I will admit something. Until a few weeks ago, whenever I heard the name Palantir, a particular picture formed: government contracts, intelligence agencies, surveillance programmes, software for tracking enemies abroad and, now and then, citizens at home. I never examined the impression. If I am honest, I never really looked into the company at all. Palantir simply sat, in my mind, somewhere on the Dark Side. It turns out I was wrong.


What changed my mind was a deal. This month Kirkland & Ellis, the largest law firm in the world by revenue, announced a multiyear partnership with Palantir, backed by a $500 million commitment to its own AI.


Most of the profession read the headline, filed it under “another big firm does AI,” and moved on. That filing is the mistake.


The genius of what Kirkland has done has almost nothing to do with drafting and almost everything to do with data. Once I understood why, I stopped thinking about the Dark Side and started thinking about how badly the rest of the profession has misread what this signals.

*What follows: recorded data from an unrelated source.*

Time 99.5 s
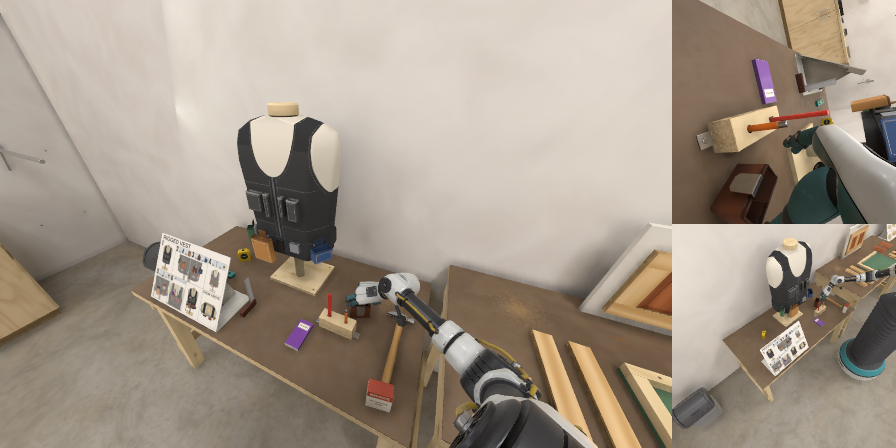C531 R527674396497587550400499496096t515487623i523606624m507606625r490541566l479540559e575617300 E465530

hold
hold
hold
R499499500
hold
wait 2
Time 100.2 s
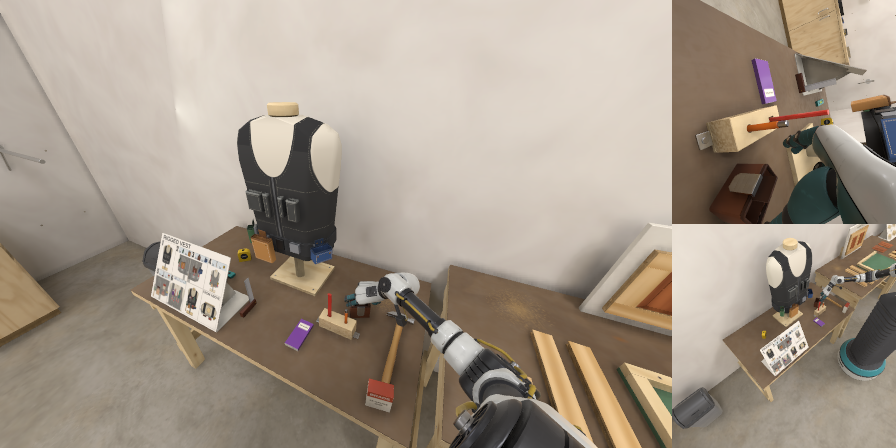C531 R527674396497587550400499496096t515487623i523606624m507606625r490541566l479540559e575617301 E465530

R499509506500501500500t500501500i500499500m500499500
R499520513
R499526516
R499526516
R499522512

Why the Kirkland and Palantir deal is really about data.

The hard part of private equity fund formation was never writing the documents. It was keeping track of what they promise. A single fund carries hundreds of side letters, each granting one investor something specific: a fee discount, an excuse right, a transfer restriction, a most-favoured-nation clause that silently entitles them to any better terms a later investor receives. Across a dozen funds and several hundred investors, those promises form a web of live obligations that interact with one another, with every new fund term, and with every transaction the manager wants to make, for years. Checking a continuation vehicle against that web is not a reading task. It is a tracking task at a scale no human team can hold in its head.


It pays to be precise about what tools like Harvey and Legora actually do, because they do it well. Both are built on large language models. Ask Harvey whether a side letter’s MFN clause matches the template, and it will tell you. Feed Legora a thousand contracts and it will pull the key terms into a grid, with citations back to the source. For drafting, summarising and review, these are a genuine advance, and any firm not using something like them is already behind.


But they share three limits, and none is a bug the next release will fix. First, they guess. A language model predicts probable text; it estimates rather than knows. On Harvey’s own benchmark, its best model still invents roughly one claim in 500, and independent testing of legal research tools has found higher rates. The emerging consensus is that hallucination is inherent to these models, not a defect to be engineered away. One error in 500 is excellent for a drafting assistant. For a covenant check across a $50 billion raise, where a single missed clause is a multimillion-dollar breach, almost always right is the wrong standard.


Second, they work one question at a time, against the documents. Nothing durable sits underneath. Ask again next month, after three new side letters land, and the tool rereads the pile from scratch. There is no single source of truth holding, at all times, the current state of every obligation. Third, they struggle with identity at scale. “Texas Teachers,” “TRS” and “Teacher Retirement System of Texas” are one investor; a model that infers this across decades of inconsistent drafting accumulates quiet errors.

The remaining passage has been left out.